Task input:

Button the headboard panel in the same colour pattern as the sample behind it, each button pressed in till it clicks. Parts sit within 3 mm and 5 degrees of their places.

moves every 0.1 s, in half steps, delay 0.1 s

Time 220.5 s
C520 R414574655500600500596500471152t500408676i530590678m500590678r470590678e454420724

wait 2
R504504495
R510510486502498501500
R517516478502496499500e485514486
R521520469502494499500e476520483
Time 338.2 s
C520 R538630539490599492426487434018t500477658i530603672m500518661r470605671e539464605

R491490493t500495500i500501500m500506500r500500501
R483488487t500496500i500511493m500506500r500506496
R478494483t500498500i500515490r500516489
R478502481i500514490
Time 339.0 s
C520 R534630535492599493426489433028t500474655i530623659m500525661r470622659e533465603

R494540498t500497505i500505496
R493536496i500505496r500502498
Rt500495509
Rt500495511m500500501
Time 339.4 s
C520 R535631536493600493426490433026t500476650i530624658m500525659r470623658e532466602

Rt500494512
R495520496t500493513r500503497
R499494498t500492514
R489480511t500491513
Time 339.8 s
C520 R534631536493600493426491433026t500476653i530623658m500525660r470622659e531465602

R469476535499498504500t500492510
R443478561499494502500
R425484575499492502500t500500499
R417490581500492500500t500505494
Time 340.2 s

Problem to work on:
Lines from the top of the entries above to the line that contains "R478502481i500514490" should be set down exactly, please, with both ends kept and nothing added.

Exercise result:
Button the headboard panel in the same colour pattern as the sample behind it, each button pressed in till it clicks. Parts sit within 3 mm and 5 degrees of their places.

moves every 0.1 s, in half steps, delay 0.1 s

Time 220.5 s
C520 R414574655500600500596500471152t500408676i530590678m500590678r470590678e454420724

wait 2
R504504495
R510510486502498501500
R517516478502496499500e485514486
R521520469502494499500e476520483
Time 338.2 s
C520 R538630539490599492426487434018t500477658i530603672m500518661r470605671e539464605

R491490493t500495500i500501500m500506500r500500501
R483488487t500496500i500511493m500506500r500506496
R478494483t500498500i500515490r500516489
R478502481i500514490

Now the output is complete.